Is this the main problem for anyone else out there?
 

BadButBit

Member

Location:
Moncton
question your with laughter by me was met.

after a while you get used to looking for the verb at the end of the sentence while you're reading but I imagine it would take some getting used to if I were hearing someone speak it.
BadButBit
 

Nooj

Civis Illustris

  • Civis Illustris

Location:
Sydney, Australia
divinityofnumber dixit:
I know that the order of the words made sense to the ancients, but it seems so alien to me as a modern English speaker. I think the biggest stumbling block for me when translating Latin to English is trying to dissect the Latin sentences and get the words in an order that makes sense to me.

Is this the main problem for anyone else out there?
Don't try to dissect the Latin sentences into a discernible English order, because it won't work and that's now how the Romans read it. The Romans didn't read English.

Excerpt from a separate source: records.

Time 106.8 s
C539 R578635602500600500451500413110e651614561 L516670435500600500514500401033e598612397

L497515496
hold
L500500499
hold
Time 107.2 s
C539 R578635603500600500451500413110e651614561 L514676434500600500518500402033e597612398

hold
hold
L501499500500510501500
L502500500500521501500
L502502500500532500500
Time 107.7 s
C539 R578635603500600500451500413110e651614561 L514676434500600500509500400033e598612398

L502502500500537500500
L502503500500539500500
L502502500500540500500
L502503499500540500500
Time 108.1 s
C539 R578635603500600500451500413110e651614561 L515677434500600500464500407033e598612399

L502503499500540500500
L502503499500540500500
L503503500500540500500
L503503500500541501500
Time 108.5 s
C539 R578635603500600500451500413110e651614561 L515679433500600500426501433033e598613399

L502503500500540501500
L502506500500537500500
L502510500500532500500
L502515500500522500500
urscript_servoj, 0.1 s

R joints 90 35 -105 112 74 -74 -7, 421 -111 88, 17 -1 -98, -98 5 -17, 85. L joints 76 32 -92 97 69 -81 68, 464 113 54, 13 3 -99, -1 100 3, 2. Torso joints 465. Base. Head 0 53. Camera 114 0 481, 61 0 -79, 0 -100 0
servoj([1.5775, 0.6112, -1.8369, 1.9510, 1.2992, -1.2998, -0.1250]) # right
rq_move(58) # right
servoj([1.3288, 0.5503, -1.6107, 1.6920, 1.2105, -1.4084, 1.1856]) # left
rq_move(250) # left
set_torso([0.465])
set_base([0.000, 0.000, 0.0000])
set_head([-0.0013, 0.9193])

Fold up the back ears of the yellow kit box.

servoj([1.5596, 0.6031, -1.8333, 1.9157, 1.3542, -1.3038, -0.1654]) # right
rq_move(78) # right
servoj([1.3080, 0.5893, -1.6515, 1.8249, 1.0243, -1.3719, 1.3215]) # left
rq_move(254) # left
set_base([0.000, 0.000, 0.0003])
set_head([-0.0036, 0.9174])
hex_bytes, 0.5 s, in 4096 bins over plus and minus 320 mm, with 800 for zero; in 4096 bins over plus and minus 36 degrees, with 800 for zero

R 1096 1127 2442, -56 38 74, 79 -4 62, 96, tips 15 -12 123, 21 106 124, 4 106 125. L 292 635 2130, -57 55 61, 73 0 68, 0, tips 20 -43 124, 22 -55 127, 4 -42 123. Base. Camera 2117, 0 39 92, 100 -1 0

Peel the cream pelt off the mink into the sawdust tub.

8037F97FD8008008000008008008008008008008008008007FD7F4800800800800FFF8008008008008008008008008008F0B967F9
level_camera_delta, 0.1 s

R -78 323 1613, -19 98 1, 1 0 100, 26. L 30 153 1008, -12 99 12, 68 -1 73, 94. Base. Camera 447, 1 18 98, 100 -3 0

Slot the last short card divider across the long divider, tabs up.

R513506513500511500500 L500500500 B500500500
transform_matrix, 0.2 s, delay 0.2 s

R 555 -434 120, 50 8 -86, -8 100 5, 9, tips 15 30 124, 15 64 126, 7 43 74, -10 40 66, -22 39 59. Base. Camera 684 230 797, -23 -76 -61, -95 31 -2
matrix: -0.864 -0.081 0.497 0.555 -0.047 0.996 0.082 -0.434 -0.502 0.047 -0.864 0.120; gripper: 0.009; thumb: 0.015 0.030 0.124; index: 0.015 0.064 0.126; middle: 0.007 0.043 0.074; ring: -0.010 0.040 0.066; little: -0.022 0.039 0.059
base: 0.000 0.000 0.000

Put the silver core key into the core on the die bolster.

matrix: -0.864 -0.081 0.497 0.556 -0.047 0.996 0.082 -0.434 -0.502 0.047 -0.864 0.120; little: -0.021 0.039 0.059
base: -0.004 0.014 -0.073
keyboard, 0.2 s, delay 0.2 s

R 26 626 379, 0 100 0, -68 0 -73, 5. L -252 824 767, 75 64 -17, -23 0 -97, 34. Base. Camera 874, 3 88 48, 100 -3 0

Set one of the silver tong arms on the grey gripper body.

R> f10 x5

This point was drilled into me by a professor called Dexter Hoyos, who's incidentally a preeminant Hannibal/Carthaginian historian, at a seminar all NSW high school students who take Latin have to go to. I'm going to type some of his 'rules' for reading Latin:

1. The Romans Didn't Know English (TRDKE)

therefore, word-order and word-group-order in Latin do not follow English patterns, except by accident.

2.

A. Don't try to find an English meaning for each separate Latin word, to see if accumulating the separate words in English gives the meaning of the sentence. This method thinks of a Latin sentence as actually Hidden English, and yet TRDKE.

B. Don't believe that a Latin sentence is simply equivalent to English words in a mixed-up order. TRDKE.
Read it from left to right, noting the endings but without translating the words, then by the end of the clause, having looked at all the endings, you can understand the relationships the words have with each other. I found by following these 'rules', I understood how the sentence works in the Roman order. Then I started translating it.

I used to think of Latin as like a puzzle, where my eyes went all over the place looking for the verb sometimes at the end of the sentence, but that technique failed me on so many occasions.
 
 

cinefactus

Censor

  • Censor

  • Patronus

Location:
litore aureo
I was reading some of his Dexter Hoyos' articles on Hannibal quite recently! I am jealous ;)

The more you read the easier it will get. Another thing you can do is, after you have finished translating a passage, read through it again. After a while you will not only understand it, but feel the intended rhetorical force of the sentence.

I think that the same applies to scansion. It is mathematically easier to mark it working from the end backwards, but that is not how the Romans read it. If you practise, you can usually figure out the scansion as you read normally.